Node4: Stores up to 4 children (linear search, compact)
Node16: Up to 16 children (binary search or SIMD scan)
Node48: Up to 48 children using an index array
Node256: Fully expanded, using direct indexing

Each node type is tuned for different key fan-out scenarios, allowing the tree to remain both shallow and efficient.

What We’re Building

In this post, we begin with the Node4 implementation — the smallest and most cache-friendly variant — as the foundational step for a complete ART. We will:

Use 64-bit long keys, byte-wise decomposed
Apply bit-level tuning and prefix compression
Build a clean structure called LongAdaptiveRadixMap around it

This is not just an academic exercise — our LongAdaptiveRadixMap will serve as the core in-memory data structure powering a high-performance matching engine (like those used in HFT exchanges or order books). From here, we’ll extend the work to support:

Other node types (Node16 → Node256)
SIMD optimizations with Rust implementation
Concurrency-safe design for production use

The Running Example

Value	7	6	5	4	3	2	1	0	hex literal
V₁	AB	CD	EF	12	34	56	78	90	`0xABCDEF1234567890`
V₂	AB	CD	EF	12	34	56	78	91	`0xABCDEF1234567891`
V₃	AB	CD	EF	12	34	56	78	92	`0xABCDEF1234567892`
V₄	AB	CD	EF	CD	AB	56	78	CD	`0xABCDEFCDAB5678CD`

Byte 0 = right‑most; byte 7 = left‑most.

Step‑by‑Step Construction

Insertion 1

Call	Action & Reason
`put(V₁)`	Tree is empty → create `ArtNode4` at level 0 with one child (0x90)

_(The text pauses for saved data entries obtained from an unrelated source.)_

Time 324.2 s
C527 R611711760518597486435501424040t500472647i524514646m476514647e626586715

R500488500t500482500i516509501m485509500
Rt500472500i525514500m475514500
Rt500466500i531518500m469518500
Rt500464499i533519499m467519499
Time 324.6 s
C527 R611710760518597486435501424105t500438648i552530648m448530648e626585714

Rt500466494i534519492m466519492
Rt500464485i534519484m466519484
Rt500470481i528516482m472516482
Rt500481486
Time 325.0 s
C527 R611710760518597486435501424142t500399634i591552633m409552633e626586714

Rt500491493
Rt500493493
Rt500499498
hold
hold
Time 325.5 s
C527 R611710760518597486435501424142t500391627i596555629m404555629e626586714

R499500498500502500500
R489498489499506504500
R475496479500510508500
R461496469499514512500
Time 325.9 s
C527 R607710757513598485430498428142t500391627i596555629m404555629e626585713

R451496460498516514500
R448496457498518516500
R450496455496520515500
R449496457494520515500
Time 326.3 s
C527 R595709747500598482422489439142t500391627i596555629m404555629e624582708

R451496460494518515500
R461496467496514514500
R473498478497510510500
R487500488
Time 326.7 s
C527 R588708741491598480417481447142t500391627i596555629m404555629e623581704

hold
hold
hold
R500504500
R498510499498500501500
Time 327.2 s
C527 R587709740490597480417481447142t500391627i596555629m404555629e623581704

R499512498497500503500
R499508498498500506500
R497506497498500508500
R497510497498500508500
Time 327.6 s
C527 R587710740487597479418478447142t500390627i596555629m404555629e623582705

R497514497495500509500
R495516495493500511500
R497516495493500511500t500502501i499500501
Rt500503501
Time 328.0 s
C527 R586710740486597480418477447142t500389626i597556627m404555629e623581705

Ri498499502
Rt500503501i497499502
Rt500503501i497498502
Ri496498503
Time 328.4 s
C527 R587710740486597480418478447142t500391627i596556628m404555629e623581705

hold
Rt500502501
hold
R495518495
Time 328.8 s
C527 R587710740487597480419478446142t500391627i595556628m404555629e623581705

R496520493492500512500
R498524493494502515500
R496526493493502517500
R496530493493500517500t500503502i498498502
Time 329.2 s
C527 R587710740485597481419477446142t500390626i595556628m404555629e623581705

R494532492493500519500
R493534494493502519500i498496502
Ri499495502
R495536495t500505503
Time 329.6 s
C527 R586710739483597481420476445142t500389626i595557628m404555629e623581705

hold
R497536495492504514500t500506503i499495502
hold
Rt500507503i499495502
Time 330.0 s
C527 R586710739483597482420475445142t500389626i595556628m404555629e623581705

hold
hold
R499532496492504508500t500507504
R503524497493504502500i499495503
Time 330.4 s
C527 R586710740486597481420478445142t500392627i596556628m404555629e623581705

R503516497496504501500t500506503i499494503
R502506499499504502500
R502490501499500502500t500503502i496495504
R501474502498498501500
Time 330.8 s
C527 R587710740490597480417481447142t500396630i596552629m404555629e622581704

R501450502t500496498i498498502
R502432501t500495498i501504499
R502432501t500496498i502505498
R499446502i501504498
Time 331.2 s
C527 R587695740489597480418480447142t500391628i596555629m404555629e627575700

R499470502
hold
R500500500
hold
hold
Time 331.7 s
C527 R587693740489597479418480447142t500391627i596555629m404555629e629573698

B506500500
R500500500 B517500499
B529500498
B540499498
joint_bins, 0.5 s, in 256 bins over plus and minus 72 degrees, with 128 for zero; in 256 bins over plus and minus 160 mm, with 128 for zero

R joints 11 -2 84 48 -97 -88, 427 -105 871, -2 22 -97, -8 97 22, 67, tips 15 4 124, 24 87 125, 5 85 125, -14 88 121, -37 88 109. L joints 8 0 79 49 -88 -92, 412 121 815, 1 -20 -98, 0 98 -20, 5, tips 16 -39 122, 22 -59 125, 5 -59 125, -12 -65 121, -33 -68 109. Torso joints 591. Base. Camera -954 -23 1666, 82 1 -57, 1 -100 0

ArtNode4[level=0, key=0xabcdef1234567890, children=1]
├─ key[0]=0x90 → V1

Insertion 2

Call	Action & Reason
`put(V₂)`	Same 7-byte prefix, differs at byte 0 (0x91) → append new child, keep keys sorted

ArtNode4[level=0, key=0xabcdef1234567890, children=2]
├─ key[0]=0x90 → V1
├─ key[1]=0x91 → V2

Insertion 3

Call	Action & Reason
`put(V₃)`	Same logic → append third child at byte 0 (0x92)

ArtNode4[level=0, key=0xabcdef1234567890, children=3]
├─ key[0]=0x90 → V1
├─ key[1]=0x91 → V2
├─ key[2]=0x92 → V3

Insertion 4

Call	Action & Reason
`put(V₄)`	Prefix diverges at byte 4 and byte 0 → create `ArtNode4` at level 32, split path, reinsert subtree & new branch

ArtNode4[level=32, key=0xabcdef1234567890, children=2]
├─ key[0]=0x12
│  ArtNode4[level=0, key=0xabcdef1234567890, children=3]
│  ├─ key[0]=0x90 → V1
│  ├─ key[1]=0x91 → V2
│  ├─ key[2]=0x92 → V3
├─ key[1]=0xCD
│  ArtNode4[level=0, key=0xabcdefcdab5678cd, children=1]
│  ├─ key[0]=0xCD → V4

Domain Model Design: Understanding `ArtNode4`

To deeply understand how insertion and retrieval work in an Adaptive Radix Tree (ART), we must first understand the structure of a node — in this case, ArtNode4, which supports up to 4 children.

Each node maintains three core pieces of information:

1. `nodeLevel`: The Routing Level

Indicates which byte of the key this node routes on.
Each key is 8 bytes (for long), and nodeLevel is always a multiple of 8.
Example:
If nodeLevel = 16, it means we’re matching on the 3rd byte of the key (byte index = 16 / 8 = 2).

2. `prefix`: Shared Path for All Children

Every child node must share a common prefix up to the nodeLevel.
The prefix is used for path compression, so the tree stays compact.
Example:
If a node is at nodeLevel = 24 and its prefix is 0x123456, all children must have keys starting with 0x123456.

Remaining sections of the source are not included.